Whether you refer to your technology as “data-driven”, “machine learning” or “artificial intelligence”, questions about “algorithmic transparency” are likely to come up. The finest example is perhaps the ICO’s heroic analysis of different statistical techniques. But it seems to me that there’s a more fruitful aspect of transparency earlier in the adoption process: why was a particular mix of technology, theory and human skill chosen, and what contribution does each of these make to a successful process? Thinking about that might help both deployers of technology, and those it is intended to help, to find better approaches.
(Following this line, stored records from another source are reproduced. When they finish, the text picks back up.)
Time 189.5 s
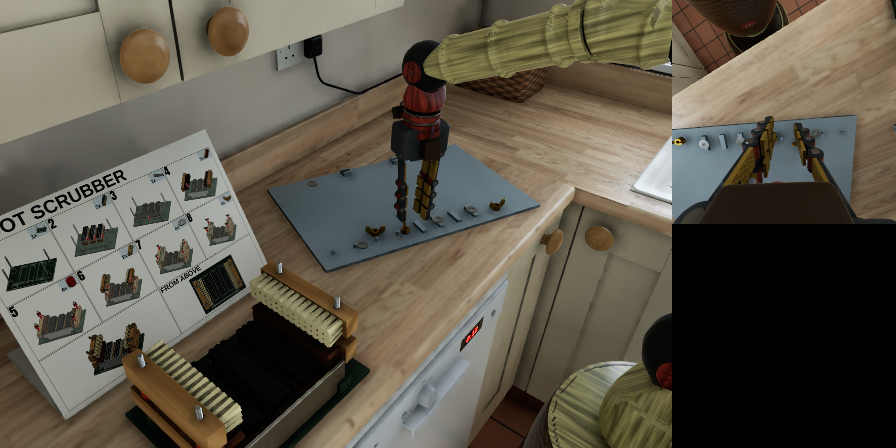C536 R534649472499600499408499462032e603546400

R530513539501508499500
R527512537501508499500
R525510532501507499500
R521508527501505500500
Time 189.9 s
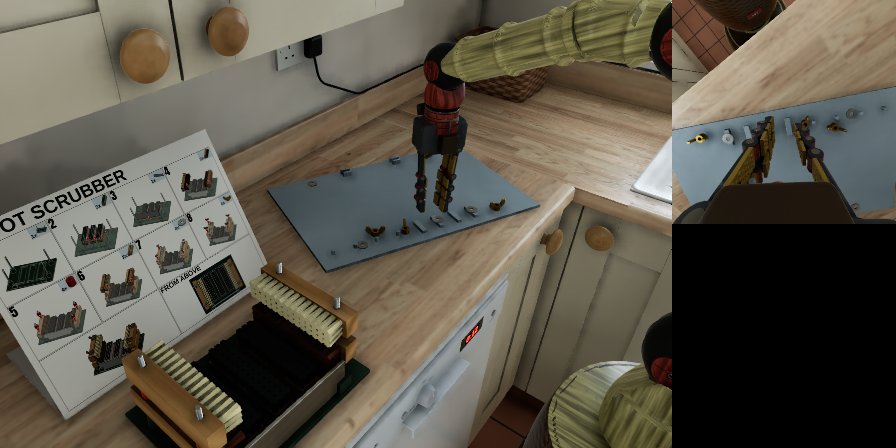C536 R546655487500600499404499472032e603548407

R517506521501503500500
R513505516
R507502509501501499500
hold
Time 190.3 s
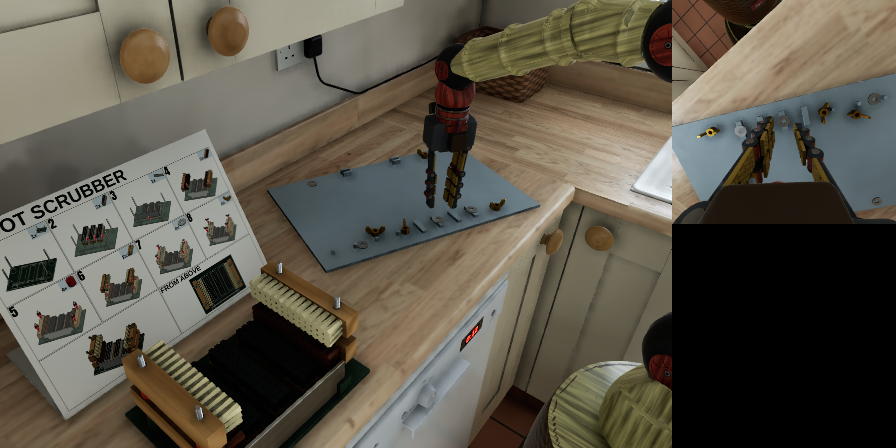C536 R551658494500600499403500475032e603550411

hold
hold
Where a process draws insights from existing data there’s also a question about why that particular aspect of the past was considered informative. This doesn’t have to be as fundamental as concerns over ChatGPT’s selection of source material, but can be a helpful reminder of likely limits. If a target measure of student engagement was derived from text-based courses, it’s worth checking whether that measure is also appropriate for more practical activities. Does it still reflect the desired balance of participation and autonomous learning? Or, if our aim is to improve a process, does it make sense to still use data from an older, pre-improved, version of that process to inform our activities?
This sort of transparency seems to add value to another popular idea: “AI registers”. A public explanation of why an organisation decided to use automation in its delivery of services would help me – even as a lapsed mathematician – much more than a statement that it uses “random forest” algorithms. And I’d hope that writing that explanation would help the organisation build confidence in its choices, too.